Reseña: UNO

¿Una conciencia global? ¿Una mente colmena en la que compartir toda nuestra experiencia y habilidades? ¿El futuro de la humanidad? ¿Sí o no?

Que nuestro cerebro es un gran desconocido es vox populi. Que tan solo utilizamos una pequeña parte de su capacidad, sobradamente conocido. Que casi todo el que se dedica a especular sobre el futuro, y la evolución humana, lo señala cómo el máximo exponente a vigilar: también.

Nieves Delgado sabe de esto. Y sabe escribir (muy bien). Y es original. Y, claro, me da una rabia tremenda (sana, eh). Ya en 36 puso de manifiesto que nos llevaba un poco la delantera. Pero en UNO se ha sacado la paloma de la chistera.

No quiero desvelar casi nada de lo que sucede (salvo la pequeña intro que da muchas pistas, claro). Baste con decir que, en el relato, estamos a las puertas de acometer un gran avance científico. Uno de esos que nos cambia como especie. Y, como humanos que somos, siempre hay quien ve el vaso medio lleno y quien lo ve medio vacío. La historia esta contada desde el punto de vista de alguien que lo ve medio lleno, pero que tiene en su entorno a gente que ni siquiera es capaz de ver el vaso. Se podría pensar que la autora se expande en ese concepto, dejando de lado otros temas que, frente a un acontecimiento de semejante magnitud, también son muy interesantes. Y ese es el gran valor de Uno: la sensación de que todo queda atado.

Las novelas cortas, la mayoría de veces, dejan ese sabor agridulce debido a la falta de páginas. Esto no me ha sucedido con la novela de Nieves Delgado. Hay detalles para cada frente. A veces pequeños guiños y otras párrafos enteros. En todos los casos, parece que la autora ha medido con regla el espacio que dedica a exponer a lo que se enfrentaría la humanidad ante algo tan trascendental.

Y eso no es lo mejor. Es ciencia ficción. Sí, ese género considerado poco serio, menor, poco dado a los sentimentalismos, y sí a la destrucción y el mal agüero. Y en Uno se consigue hablar de un proceso que eliminaría parte de nuestra esencia como especie, precisamente desde lo que nos hace diferentes: la individualidad, el sentimentalismo, la pérdida.

Me recuerda un poco a la etiqueta que en muchas ocasiones se le coloca al rock, o incluso al Heavy Metal: música para bestias. Y luego hay más baladas que en cualquier otro genero musical.

Uno es una pequeña obra maestra.
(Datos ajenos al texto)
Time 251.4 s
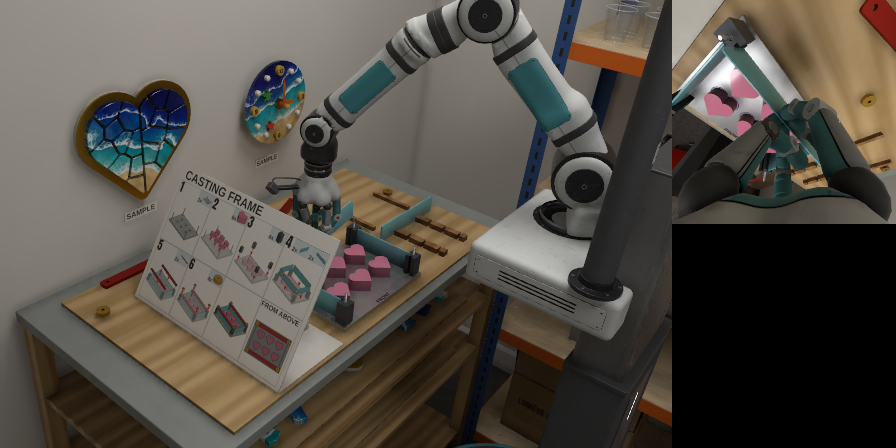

Un estudio de nuestra esencia como seres humanos, y un breve ensayo (inteligente y muy asequible) para dar a entender que quizás destruir nuestra base como especie es lo que nos haría trascender.

No os lo perdáis porque es de lo mejor que podréis leer sobre transhumanismo en pocas páginas. Una clase magistral.

Top 5 de este año, sin duda.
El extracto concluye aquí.